The goal of algorithm is to make sure that output of
for (int i = 0; i < indexes.size; i++){
print(values[indexes[i]]); //hypothetical print function
}
Will be identical before and after sorting, while also making sure that for each range
Range.maxIndex-Range.minIndex (after sorting) is as small as possible to achieve with reasonable effort.
I'm not looking for a "perfect" or "most optimal" solution, having a "probably perfect" or "probably most optimal" solution should be enough.
P.S. This is NOT a homework.
This is not an algorithm, just some thinking aloud. It will probably break if there are too many duplicates.
If there was no duplicates, you'd simply rearrange the values so the indexes are 0,1,2, and so on. So for the starting point, let's exclude the values that are double-referenced and arrange the rest
Since there are duplicates, you need to figure out where to stick them. Suppose the duplicate is referred to by ranges r1, r2, r3. Now, as long as you insert the duplicate between min([r1,r2,r3].minIndex)-1 and max([r1,r2,r3].maxIndex)+1, the sum of maxIndex-minIndex will be the same no matter where you insert it. Moving the insertion point to the left will reduce max-min for all ranges to the left, but increment it for all ranges to the right. So, I think the sensible thing to do is to insert the duplicate at the left edge (minindex) of the rightmost range (one with largest minIndex) of r1,r2,r3. Repeat with all duplicates.
Okay, it looks like there is only one way to reliably solve this problem:
Make sure that no index is ever used by two ranges at once by duplicating values.
I.e scan entire array of indexes, and when you find index (of value) that is being used in more than one range, you add copy of that value for each range - each with unique index. After that problem becomes trivial - you simply sort values in the way that will make sure that values array first contains values used only by first range, then values for 2nd range, and so on. I.e. this will get maximum packing.
Because in my app it is more important to minimize sum(ranges[i].maxIndex-ranges[i].minIndex) that to minimize number of values, this approach works for me.

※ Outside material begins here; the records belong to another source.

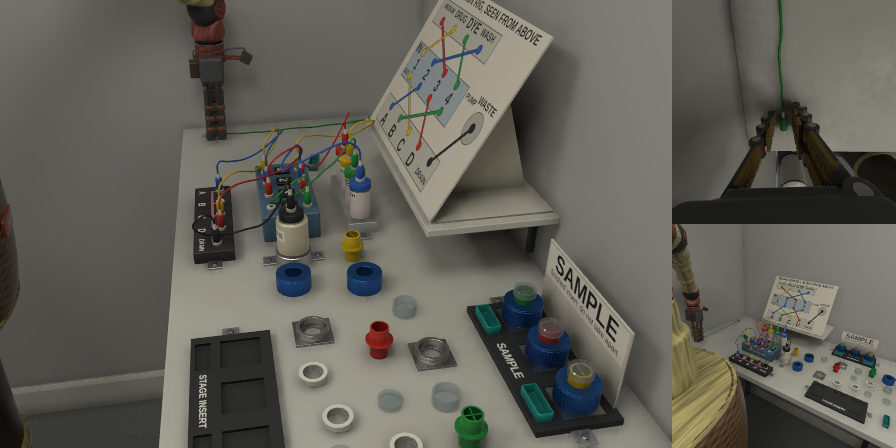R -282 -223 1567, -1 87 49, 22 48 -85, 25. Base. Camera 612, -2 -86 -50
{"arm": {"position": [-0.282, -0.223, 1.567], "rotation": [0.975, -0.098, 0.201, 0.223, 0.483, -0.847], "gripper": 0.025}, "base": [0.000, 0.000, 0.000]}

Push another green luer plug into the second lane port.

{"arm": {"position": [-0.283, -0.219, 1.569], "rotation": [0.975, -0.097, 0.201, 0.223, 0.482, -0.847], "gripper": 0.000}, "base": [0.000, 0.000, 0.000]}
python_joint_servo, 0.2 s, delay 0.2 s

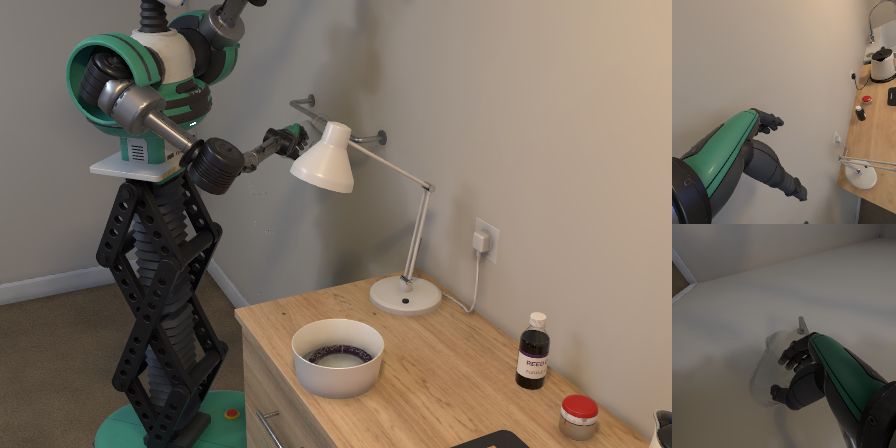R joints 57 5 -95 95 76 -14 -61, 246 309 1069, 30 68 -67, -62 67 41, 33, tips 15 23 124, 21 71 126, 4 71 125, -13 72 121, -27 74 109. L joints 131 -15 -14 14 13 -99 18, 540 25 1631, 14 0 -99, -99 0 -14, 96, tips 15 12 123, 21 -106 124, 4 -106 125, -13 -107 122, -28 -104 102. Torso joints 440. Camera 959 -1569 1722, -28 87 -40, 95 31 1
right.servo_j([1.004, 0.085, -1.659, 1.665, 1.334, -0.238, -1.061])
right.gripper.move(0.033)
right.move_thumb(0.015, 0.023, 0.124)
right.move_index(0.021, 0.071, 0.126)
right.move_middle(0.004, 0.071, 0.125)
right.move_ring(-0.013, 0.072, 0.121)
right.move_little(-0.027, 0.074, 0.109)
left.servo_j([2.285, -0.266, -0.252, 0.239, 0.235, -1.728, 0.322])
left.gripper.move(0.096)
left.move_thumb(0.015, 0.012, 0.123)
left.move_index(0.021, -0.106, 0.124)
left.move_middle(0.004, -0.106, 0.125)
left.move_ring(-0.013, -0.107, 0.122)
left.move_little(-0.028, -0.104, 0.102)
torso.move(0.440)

I do not think that there is other reliable way to solve the problem - it is quite easy to get situation when there are indexes used by every range, and in this case it will not be possible to "pack" data no matter what you do. Even allowing index to be used by two ranges at once will lead to problems - you can get ranges a, b and c where a and b, b and c, a and c will have common indexes. In this case it also won't be possible to pack the data.